Cover art of Total Annihilation
|Platform(s)||Microsoft Windows, Mac OS|
Total Annihilation is a real-time strategy video game created by Cavedog Entertainment, a sub-division of Humongous Entertainment, and released on September 30, 1997 by GT Interactive for Microsoft Windows and Mac OS. It was the first real-time strategy game to feature 3D units and terrain. Two expansion packs were released, The Core Contingency on April 30, 1998 and Battle Tactics on June 30, 1998. After the closure of the Cavedog Entertainment Studios in 1999, the intellectual property fell to Infogrames (now Atari).

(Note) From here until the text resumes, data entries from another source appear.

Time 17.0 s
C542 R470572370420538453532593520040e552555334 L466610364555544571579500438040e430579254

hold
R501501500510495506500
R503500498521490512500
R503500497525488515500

Total Annihilation is no longer officially supported, due to the closure of Cavedog. The Cavedog team ended, but ex-Cavedog and lead designer Chris Taylor, went on with Gas Powered Games to create Supreme Commander in 2007, popularly considered the "spiritual successor" of Total Annihilation. The creators of XTA, a mod for Total Annihilation, independently developed the open source 3D graphics Spring game engine. The Total Annihilation 3D project was begun in the summer of 2006. Other ex-members of Cavedog, including Total Annihilation's game engine developer Jon Mavor, later went on to develop Planetary Annihilation in 2014, another game in the same vein as Total Annihilation.
Total Annihilation is set in the far future in the midst of a galactic war, with battles taking place on the surface of planets and moons. The efforts of the player are centered on constructing a defensive base and an offensive force, and conquering opponents. The player is also concerned with gathering resources, reconnaissance and stealth, and evaluation of units and terrain. Battles take place against AI in a story-driven campaign, with the option of playing against other players in a skirmish mode.

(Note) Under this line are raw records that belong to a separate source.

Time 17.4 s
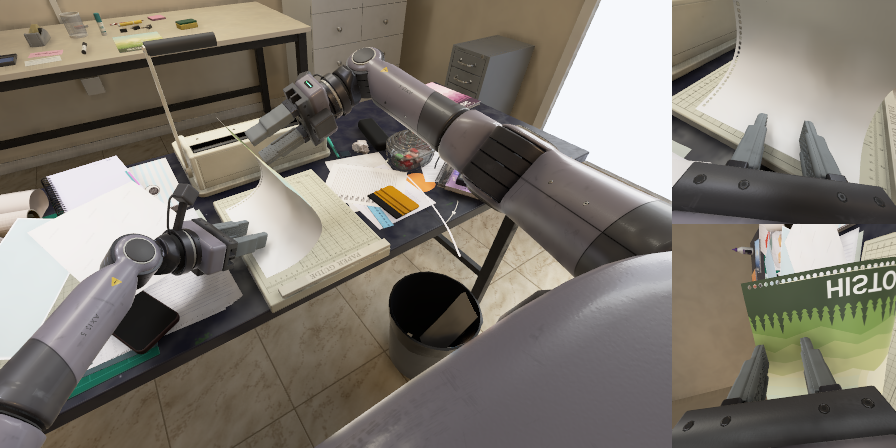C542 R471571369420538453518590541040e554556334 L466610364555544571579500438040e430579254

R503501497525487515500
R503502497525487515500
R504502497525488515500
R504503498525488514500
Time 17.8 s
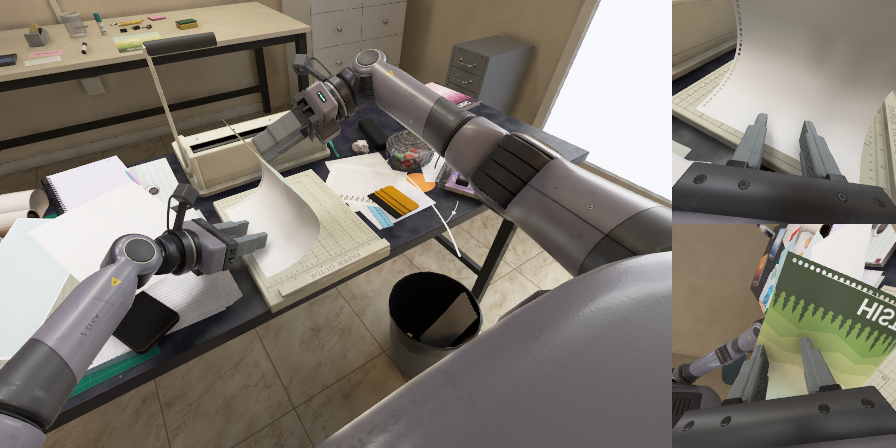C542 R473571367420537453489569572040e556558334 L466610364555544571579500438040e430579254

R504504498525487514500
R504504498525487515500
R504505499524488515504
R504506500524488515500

Normally, the player begins with the unique Commander unit, a mech with the ability to create structures to form a base and, by extension, a military force comprising a range of mobile units. The Commander, in addition to being a powerful combat unit, is vital to the player because of its ability to quickly construct units. This makes the loss of a Commander a critical event in any game. Construction is governed by the possession of the game's two unlimited resources, Metal and Energy, and can be undertaken by factories or mobile construction units. Every unit belongs to a level of technology (tech level); the higher the level, the more advanced the unit and the more resources and thus time required to construct it. A feature of the game is the ability to easily "queue" the many commands for a unit or group of units, with types of commands including patrolling a route, constructing a defensive group of structures and attacking enemy units. Once given its commands, the unit will go about them automatically thus minimizing the need for the player's attention to small, repetitive tasks. The victory conditions of a multiplayer game generally involve the elimination of all enemy units, but the aim of single player campaign missions can be more specialized.

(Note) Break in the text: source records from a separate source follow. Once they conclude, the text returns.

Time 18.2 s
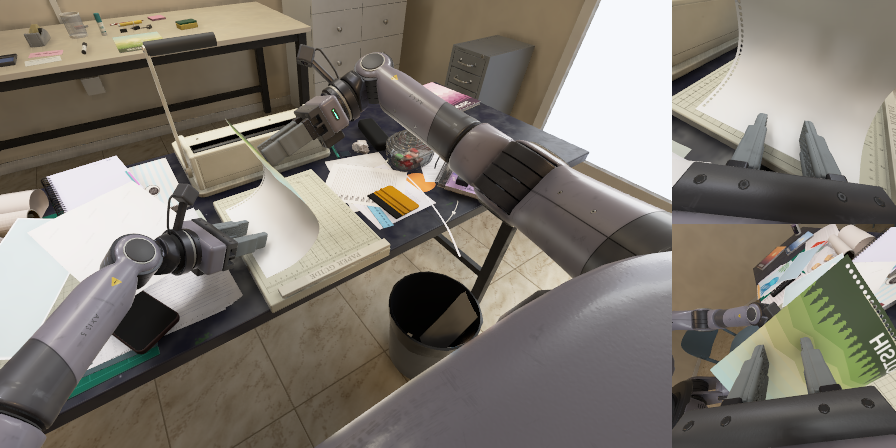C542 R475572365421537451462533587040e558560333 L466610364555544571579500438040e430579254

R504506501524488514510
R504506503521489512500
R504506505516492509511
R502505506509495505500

Resources in Total Annihilation are handled in a manner different from other real-time strategy games of the day: they are "streaming", meaning that they are accumulated at a constant rate rather than in small batches; and they are limitless. In addition, all units and structures have a fixed cost, but they build at varying rates depending on the unit constructing them. A Commander, for example, will build a structure three times faster than a construction vehicle. Of course, the faster a unit or structure is built, the faster the cost thereof is deducted from the player's reserves, competing with the rate at which resources are acquired. Thus, the commander is a double-edged sword, being able to build units and structures quickly, but at rates that quickly become unsustainable in the early game without sufficient reserves. If the rate at which resources are used exceeds the rate at which resources are acquired, then the player's reserves will begin to be depleted. If a player's reserves are entirely depleted, the player's production across the board will slow to a rate proportional to the amount by which outflow exceeds income, this is known as "nanostalling". In addition, if the player runs out of energy, power-dependent structures such as radar towers, metal extractors, and laser towers will cease to function. This adds an element of economic complexity unparalleled in most RTS games of the time period. When units and buildings die, they leave behind burnt metal frames, commonly referred to as wrecks, which can be reclaimed by commanders and construction units. When a wreck is reclaimed, the reclaiming player receives the metal in a lump sum. Players need to be careful when attacking, because if they leave behind wrecks, and don't do much damage, they will give the enemy a boost of metal. This is commonly referred to as 'feeding' the enemy.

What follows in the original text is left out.